There’s a variety of lore to get via, proper from the highest: The film is about on the finish of the twenty second century. Earth is uninhabitable, so humanity has moved to area, the place they’ve cut up into two factions engaged in a seemingly infinite armed battle. The movie, principally set in and round lab services, solely reveals digital glimpses of the warfare. The chief researcher on the AI undertaking is Yun Search engine optimization-hyun (Kang Soo-youn), whose tight-lipped professionalism belies the truth that she’s additionally Jung-yi’s daughter. Her taciturnity contrasts considerably with the manic, generally goofy Sang-hoon (Ryu Kyung-soo), a crew chief centered extra on cash, pleasing his company bosses, and, as he places it, “showmanship.”
JUNG_E opens with that thrilling battle scene, and closes with a much bigger, higher motion sequence, with barely cartoony however efficient (and when wanted, appropriately weighty) visible results. But it’s not precisely an motion film. Within the lengthy stretch between situations of mayhem, it goes via a variety of world-building, contemplative drama, and a few plot twists that deliberately undermine each the characters’ and the viewers’s expectations about the place the story may logically be headed.

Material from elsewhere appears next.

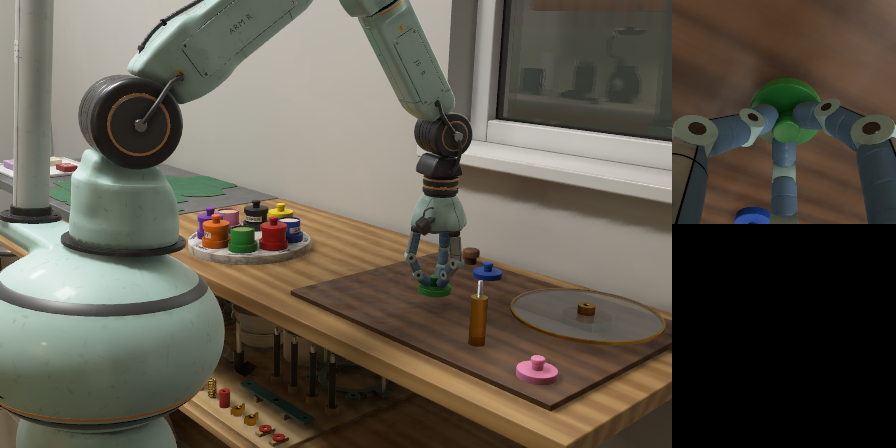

Realizing in regards to the film’s odd construction upfront may spoil some sense of discovery in an admirably unpredictable film. Alternatively, much less affected person viewers may be forgiven for assuming, across the midway mark, that Yeon has wandered too far afield and misplaced his momentum. Generally it’s irritating when the story cuts away from Jung-yi; whether or not in human type in flashbacks or robotic type within the current, she’s the film’s most charismatic character, whereas her grown daughter Search engine optimization-hyun is, by design, much less instantly expressive. Kang takes her time to deliver out the emotion in Search engine optimization-hyun.
Sadly, that is Kang’s surprising farewell efficiency. The actress, a star in Korea for a number of a long time, died after finishing the movie. That sense of loss is eerily acceptable to the fabric, which considers how or when mimicry of the human mind constitutes its personal life type, and what that form of superficial life extension may imply to extra conventional types of consciousness. Although it has satirical moments, JUNG_E’s pangs of disappointment develop inside the film because it proceeds.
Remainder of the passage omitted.